Asymptotics analysis of this expression

Question

How to analyze the asymptotics of $\log(n-1)-\frac{1}{2}n^{\alpha+1}+\frac{1}{2}n\log(1+n^\alpha)$? $\alpha<0$, when $n$ goes to infinity. When does it goes to $-\infty$ when $n$ goes to $+\infty$?

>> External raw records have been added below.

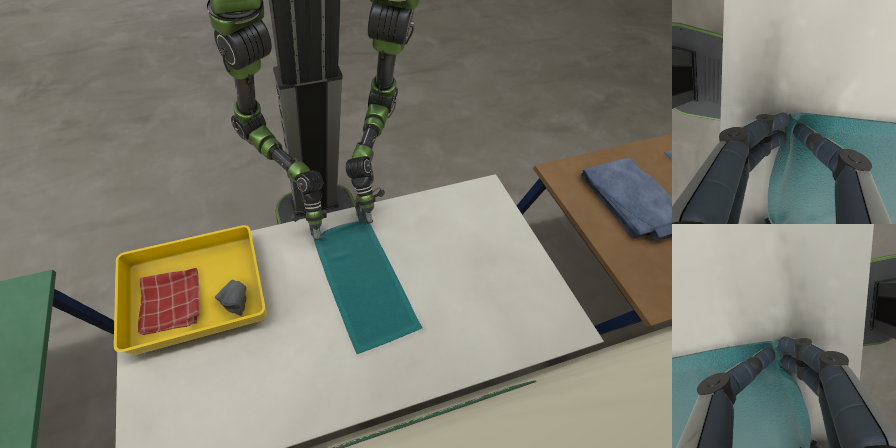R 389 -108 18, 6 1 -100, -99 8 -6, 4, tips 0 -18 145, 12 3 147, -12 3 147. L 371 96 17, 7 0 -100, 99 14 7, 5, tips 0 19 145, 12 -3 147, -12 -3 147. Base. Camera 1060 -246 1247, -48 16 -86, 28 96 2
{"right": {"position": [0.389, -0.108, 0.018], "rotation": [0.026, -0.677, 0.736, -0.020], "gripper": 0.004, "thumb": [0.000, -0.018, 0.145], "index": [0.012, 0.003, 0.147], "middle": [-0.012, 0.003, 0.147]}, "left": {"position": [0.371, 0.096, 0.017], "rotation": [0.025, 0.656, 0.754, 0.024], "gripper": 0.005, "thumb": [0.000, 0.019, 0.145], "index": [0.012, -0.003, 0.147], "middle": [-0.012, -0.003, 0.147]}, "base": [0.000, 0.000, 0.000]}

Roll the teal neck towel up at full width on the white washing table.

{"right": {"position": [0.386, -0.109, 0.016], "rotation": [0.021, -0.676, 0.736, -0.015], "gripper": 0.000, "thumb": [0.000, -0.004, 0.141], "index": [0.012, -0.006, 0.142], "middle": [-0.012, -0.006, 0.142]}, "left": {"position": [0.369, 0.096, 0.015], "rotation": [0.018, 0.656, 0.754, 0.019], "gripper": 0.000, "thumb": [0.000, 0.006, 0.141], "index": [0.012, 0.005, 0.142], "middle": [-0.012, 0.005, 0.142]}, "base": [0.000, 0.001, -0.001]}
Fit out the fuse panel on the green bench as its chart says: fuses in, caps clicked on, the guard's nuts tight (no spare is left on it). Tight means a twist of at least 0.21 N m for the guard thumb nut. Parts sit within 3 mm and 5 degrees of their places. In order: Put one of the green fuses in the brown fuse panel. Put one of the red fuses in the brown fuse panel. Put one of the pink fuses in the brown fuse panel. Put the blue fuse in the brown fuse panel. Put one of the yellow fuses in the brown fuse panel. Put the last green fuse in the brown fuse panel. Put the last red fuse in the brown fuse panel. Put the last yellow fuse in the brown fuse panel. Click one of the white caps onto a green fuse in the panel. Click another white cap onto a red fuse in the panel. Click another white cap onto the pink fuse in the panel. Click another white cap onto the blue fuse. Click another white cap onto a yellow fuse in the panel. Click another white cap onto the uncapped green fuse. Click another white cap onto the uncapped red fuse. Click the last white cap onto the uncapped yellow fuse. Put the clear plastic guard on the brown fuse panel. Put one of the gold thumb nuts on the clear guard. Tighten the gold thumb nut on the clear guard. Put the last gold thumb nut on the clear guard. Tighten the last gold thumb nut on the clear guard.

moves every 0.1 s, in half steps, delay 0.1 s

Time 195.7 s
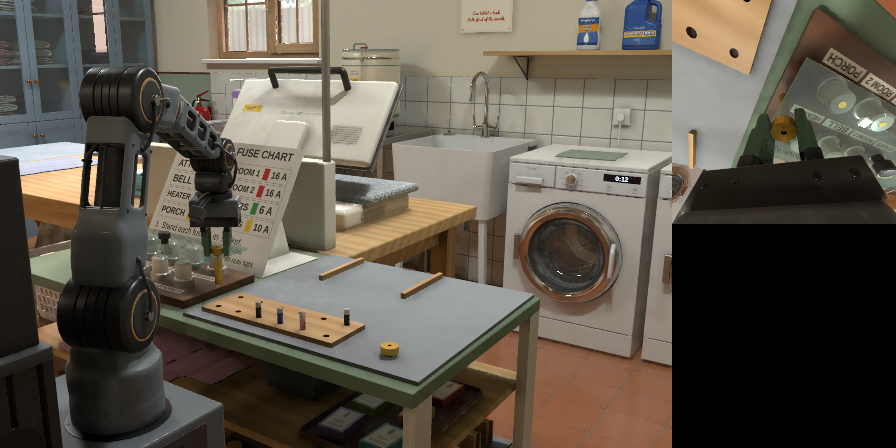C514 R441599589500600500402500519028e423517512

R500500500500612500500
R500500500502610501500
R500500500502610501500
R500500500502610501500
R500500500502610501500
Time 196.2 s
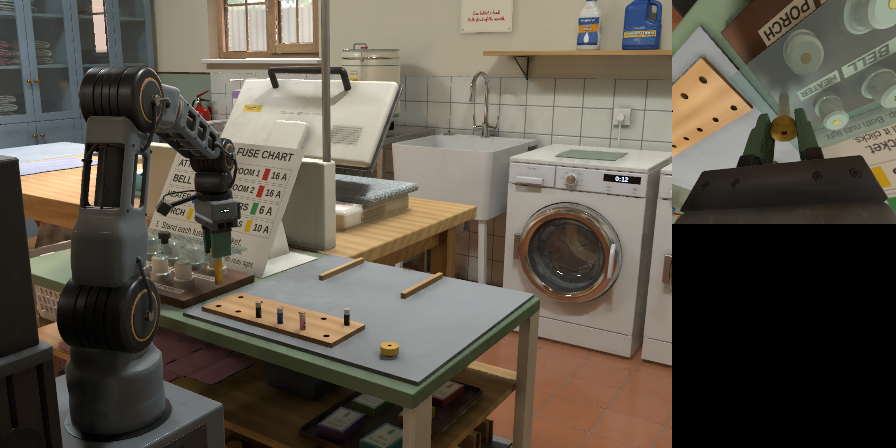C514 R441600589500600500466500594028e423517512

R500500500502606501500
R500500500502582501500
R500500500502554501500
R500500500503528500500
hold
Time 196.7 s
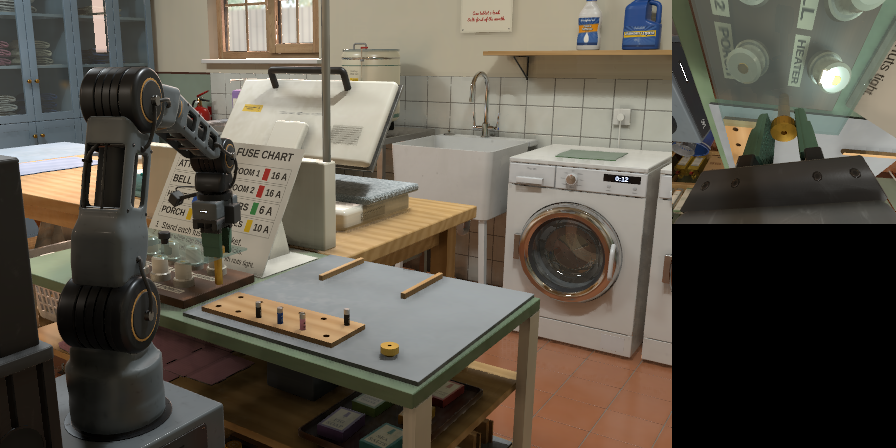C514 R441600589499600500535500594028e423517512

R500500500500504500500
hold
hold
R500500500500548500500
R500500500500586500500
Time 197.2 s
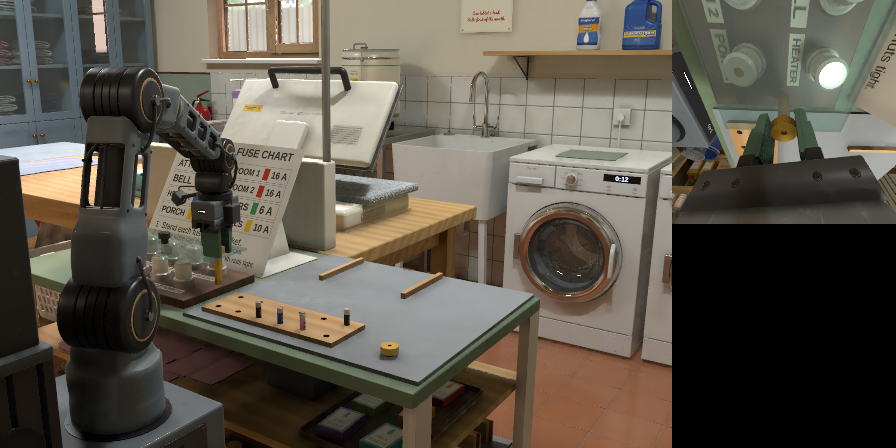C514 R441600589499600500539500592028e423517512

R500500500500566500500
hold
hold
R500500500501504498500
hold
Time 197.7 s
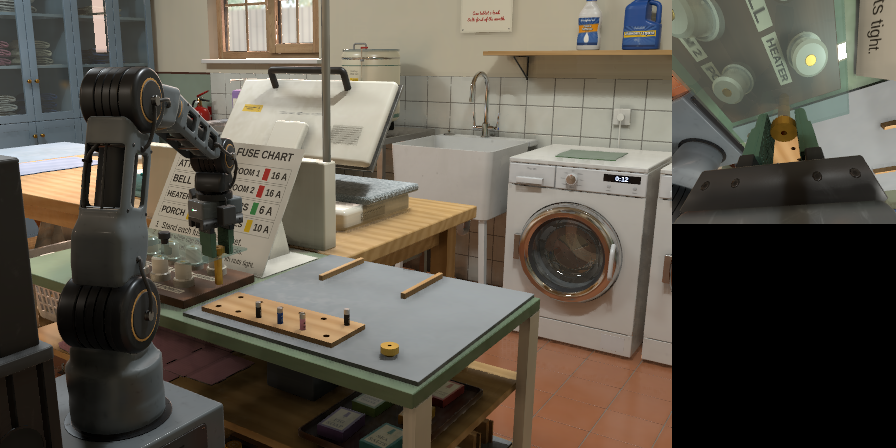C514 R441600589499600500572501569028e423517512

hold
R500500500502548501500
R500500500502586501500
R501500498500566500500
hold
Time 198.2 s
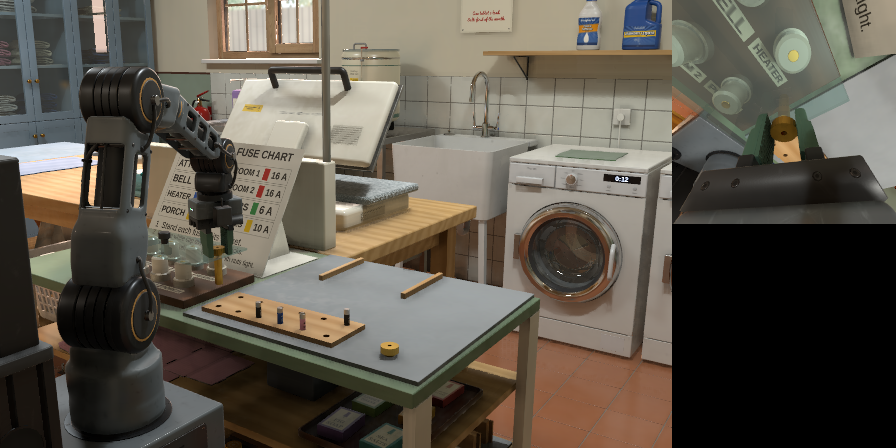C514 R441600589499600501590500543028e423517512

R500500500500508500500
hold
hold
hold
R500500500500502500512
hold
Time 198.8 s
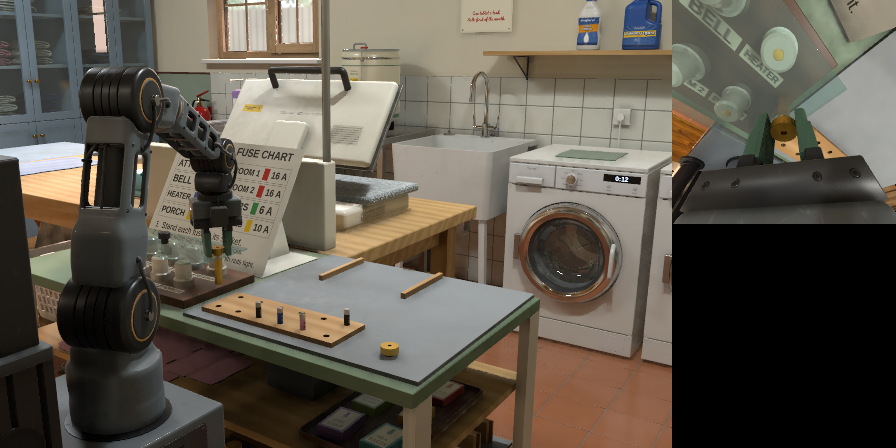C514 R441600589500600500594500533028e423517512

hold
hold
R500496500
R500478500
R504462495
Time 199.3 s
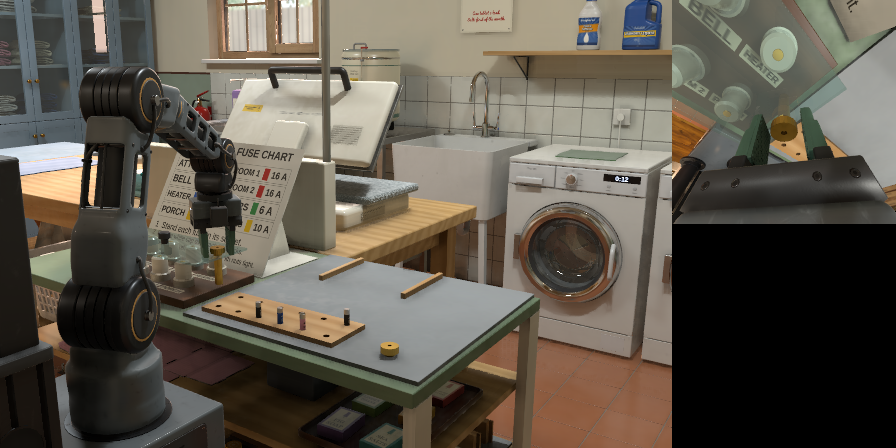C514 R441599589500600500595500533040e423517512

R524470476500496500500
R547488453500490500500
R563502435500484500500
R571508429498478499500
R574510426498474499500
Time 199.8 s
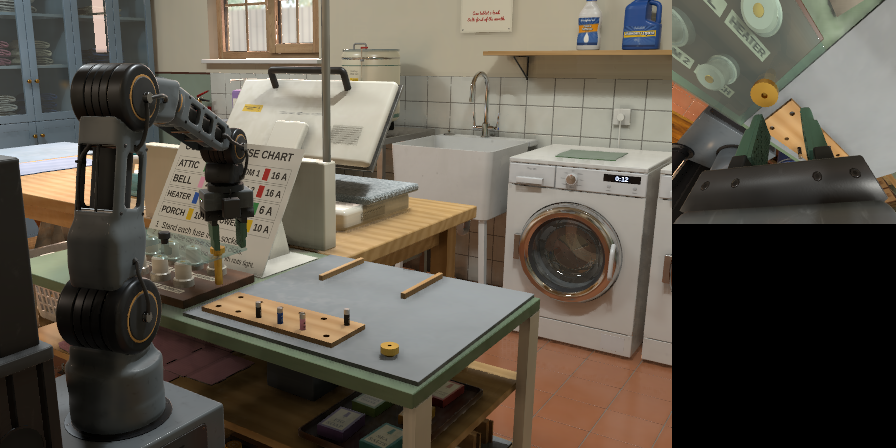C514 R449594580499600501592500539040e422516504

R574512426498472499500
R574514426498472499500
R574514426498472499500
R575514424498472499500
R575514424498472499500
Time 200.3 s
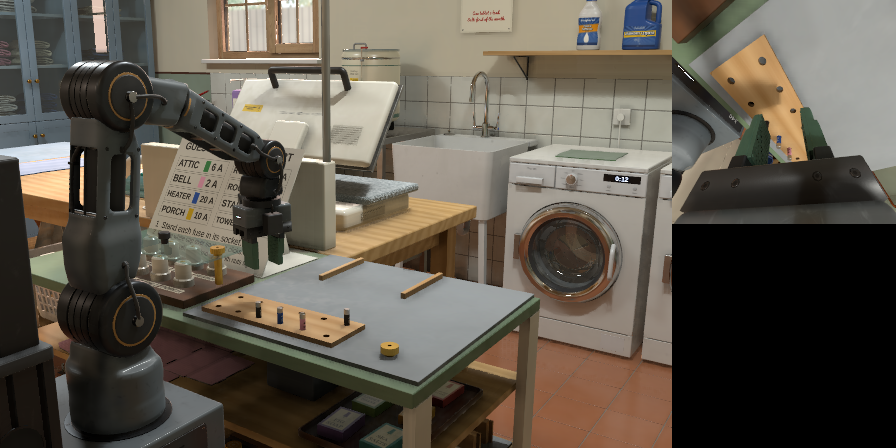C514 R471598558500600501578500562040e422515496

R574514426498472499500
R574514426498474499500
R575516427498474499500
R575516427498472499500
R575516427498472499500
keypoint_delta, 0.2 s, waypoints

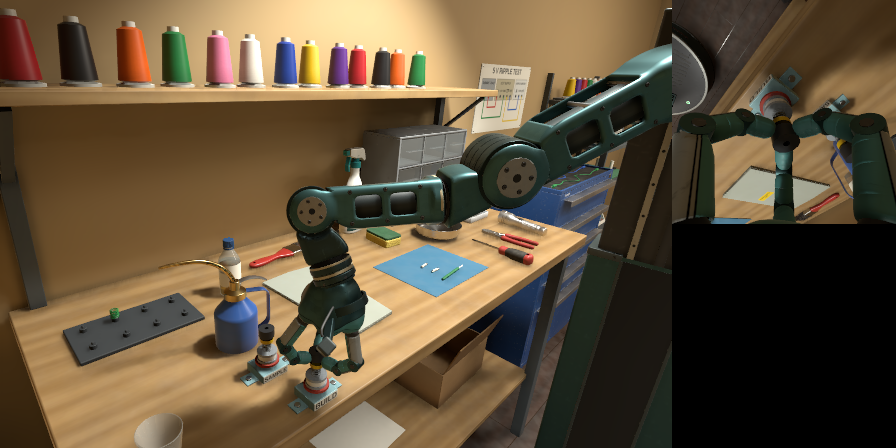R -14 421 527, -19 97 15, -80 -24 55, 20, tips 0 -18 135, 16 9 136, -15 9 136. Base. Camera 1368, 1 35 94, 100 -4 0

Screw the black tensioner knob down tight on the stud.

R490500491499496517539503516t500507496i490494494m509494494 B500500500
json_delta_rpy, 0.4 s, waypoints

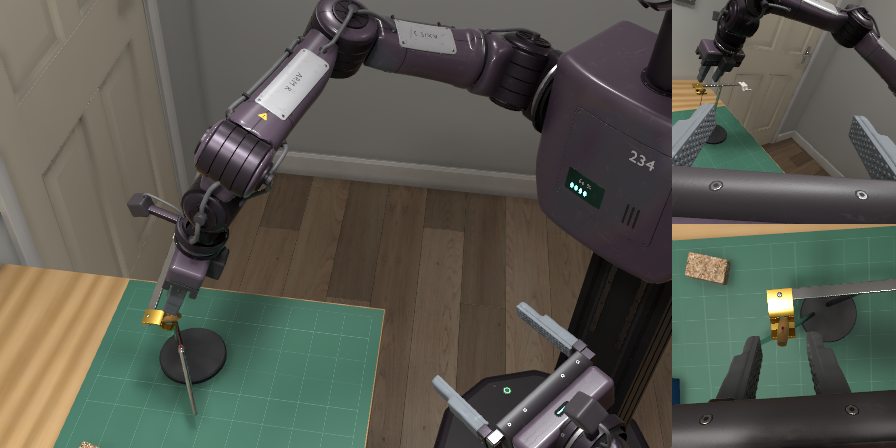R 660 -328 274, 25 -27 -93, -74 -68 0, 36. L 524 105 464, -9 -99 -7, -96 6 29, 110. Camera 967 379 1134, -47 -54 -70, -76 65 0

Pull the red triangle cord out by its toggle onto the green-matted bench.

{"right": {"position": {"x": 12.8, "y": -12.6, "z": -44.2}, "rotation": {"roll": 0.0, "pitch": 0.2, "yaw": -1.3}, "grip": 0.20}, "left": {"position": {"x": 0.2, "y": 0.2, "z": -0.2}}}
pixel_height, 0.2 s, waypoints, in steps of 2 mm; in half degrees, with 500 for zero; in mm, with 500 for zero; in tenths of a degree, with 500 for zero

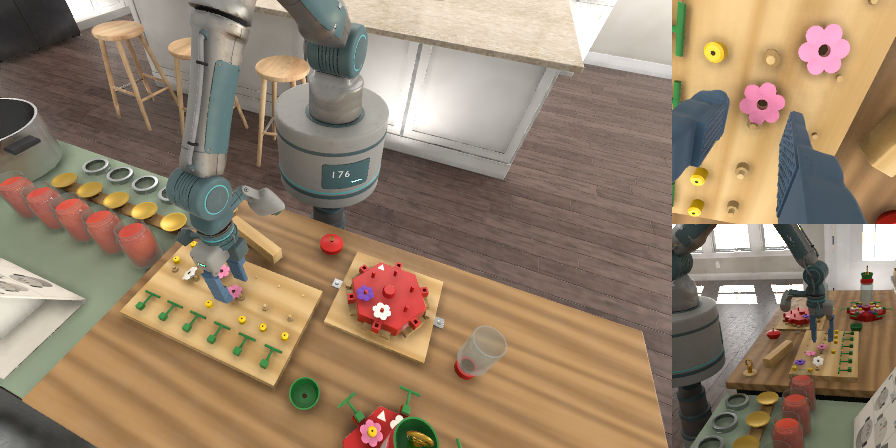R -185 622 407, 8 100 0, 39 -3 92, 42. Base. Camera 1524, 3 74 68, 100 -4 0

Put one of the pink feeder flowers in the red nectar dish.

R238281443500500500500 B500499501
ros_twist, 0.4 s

I have no experience of dealing with this type. Should I expand them in Taylor series?

I tried so:

$$=\log(n-1)-\frac{n^{2\alpha+1}}{2}+\frac{n^{3\alpha+1}}{3}-\frac{n^{4\alpha+1}}{4}+O(n^{5\alpha+1})\\ \prec(n-1)-\frac{n^{2\alpha+1}}{2}+\frac{n^{3\alpha+1}}{3}-\frac{n^{4\alpha+1}}{4}+O(n^{5\alpha+1})$$

But then I still feel no where to put my hands on..

Numerics tell that it seems when around $a>-0.45$ the expression goes to negative infinity. But I don't know how to prove this.

Could someone help? many thanks!

Answer 1

The limit is indeed tricky I'm not sure how precise the answer needs to be, so I'll give a nice asymptotic expansion.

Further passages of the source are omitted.